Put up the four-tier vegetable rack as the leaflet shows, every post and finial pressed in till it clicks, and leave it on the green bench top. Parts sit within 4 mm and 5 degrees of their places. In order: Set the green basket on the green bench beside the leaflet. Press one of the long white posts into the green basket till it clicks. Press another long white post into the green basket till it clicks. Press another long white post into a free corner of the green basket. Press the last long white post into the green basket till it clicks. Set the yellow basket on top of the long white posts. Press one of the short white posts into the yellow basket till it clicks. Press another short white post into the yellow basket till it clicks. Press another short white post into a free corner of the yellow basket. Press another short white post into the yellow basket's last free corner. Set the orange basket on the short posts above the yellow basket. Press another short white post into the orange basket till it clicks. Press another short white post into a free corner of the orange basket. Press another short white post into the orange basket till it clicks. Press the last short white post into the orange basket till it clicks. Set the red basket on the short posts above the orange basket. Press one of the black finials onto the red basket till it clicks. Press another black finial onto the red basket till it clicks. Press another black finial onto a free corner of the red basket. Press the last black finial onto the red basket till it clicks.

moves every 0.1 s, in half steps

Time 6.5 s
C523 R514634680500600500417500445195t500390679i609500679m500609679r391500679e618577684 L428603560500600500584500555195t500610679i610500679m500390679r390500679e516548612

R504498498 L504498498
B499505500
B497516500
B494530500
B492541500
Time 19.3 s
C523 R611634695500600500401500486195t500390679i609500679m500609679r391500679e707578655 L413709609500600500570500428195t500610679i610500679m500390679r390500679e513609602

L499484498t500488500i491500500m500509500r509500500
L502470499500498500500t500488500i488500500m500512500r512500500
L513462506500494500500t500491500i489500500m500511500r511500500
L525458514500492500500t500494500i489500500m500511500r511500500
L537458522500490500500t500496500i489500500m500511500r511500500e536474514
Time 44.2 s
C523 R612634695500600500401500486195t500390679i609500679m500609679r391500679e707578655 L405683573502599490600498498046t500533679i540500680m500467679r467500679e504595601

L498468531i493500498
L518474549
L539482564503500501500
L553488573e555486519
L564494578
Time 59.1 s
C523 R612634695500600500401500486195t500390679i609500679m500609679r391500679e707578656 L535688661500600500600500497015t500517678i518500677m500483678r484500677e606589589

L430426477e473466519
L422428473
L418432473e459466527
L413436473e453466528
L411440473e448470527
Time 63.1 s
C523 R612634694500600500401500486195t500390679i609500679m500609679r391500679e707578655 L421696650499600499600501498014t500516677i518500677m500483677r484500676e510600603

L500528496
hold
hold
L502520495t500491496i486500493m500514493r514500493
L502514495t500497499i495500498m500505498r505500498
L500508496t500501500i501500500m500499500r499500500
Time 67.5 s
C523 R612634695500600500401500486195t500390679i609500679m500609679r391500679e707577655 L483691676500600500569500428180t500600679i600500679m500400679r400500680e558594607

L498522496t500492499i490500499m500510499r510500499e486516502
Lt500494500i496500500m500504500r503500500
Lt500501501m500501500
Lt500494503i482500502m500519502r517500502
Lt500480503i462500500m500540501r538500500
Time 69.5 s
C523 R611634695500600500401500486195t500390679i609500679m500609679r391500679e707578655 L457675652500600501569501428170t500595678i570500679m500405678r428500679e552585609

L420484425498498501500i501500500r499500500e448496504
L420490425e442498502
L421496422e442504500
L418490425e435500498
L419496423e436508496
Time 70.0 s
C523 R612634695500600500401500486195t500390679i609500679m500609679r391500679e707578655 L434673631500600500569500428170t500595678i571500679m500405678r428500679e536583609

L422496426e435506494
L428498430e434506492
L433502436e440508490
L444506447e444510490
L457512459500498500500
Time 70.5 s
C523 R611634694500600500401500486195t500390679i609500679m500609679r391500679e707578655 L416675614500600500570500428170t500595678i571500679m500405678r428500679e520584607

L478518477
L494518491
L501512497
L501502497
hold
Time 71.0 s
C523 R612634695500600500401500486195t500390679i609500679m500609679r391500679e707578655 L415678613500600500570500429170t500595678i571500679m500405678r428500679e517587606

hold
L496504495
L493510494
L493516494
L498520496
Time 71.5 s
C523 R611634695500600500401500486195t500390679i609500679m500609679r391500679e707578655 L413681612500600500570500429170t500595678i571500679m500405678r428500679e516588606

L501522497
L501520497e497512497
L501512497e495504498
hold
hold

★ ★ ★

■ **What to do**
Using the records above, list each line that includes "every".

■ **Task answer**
Put up the four-tier vegetable rack as the leaflet shows, every post and finial pressed in till it clicks, and leave it on the green bench top. Parts sit within 4 mm and 5 degrees of their places. In order: Set the green basket on the green bench beside the leaflet. Press one of the long white posts into the green basket till it clicks. Press another long white post into the green basket till it clicks. Press another long white post into a free corner of the green basket. Press the last long white post into the green basket till it clicks. Set the yellow basket on top of the long white posts. Press one of the short white posts into the yellow basket till it clicks. Press another short white post into the yellow basket till it clicks. Press another short white post into a free corner of the yellow basket. Press another short white post into the yellow basket's last free corner. Set the orange basket on the short posts above the yellow basket. Press another short white post into the orange basket till it clicks. Press another short white post into a free corner of the orange basket. Press another short white post into the orange basket till it clicks. Press the last short white post into the orange basket till it clicks. Set the red basket on the short posts above the orange basket. Press one of the black finials onto the red basket till it clicks. Press another black finial onto the red basket till it clicks. Press another black finial onto a free corner of the red basket. Press the last black finial onto the red basket till it clicks.
moves every 0.1 s, in half steps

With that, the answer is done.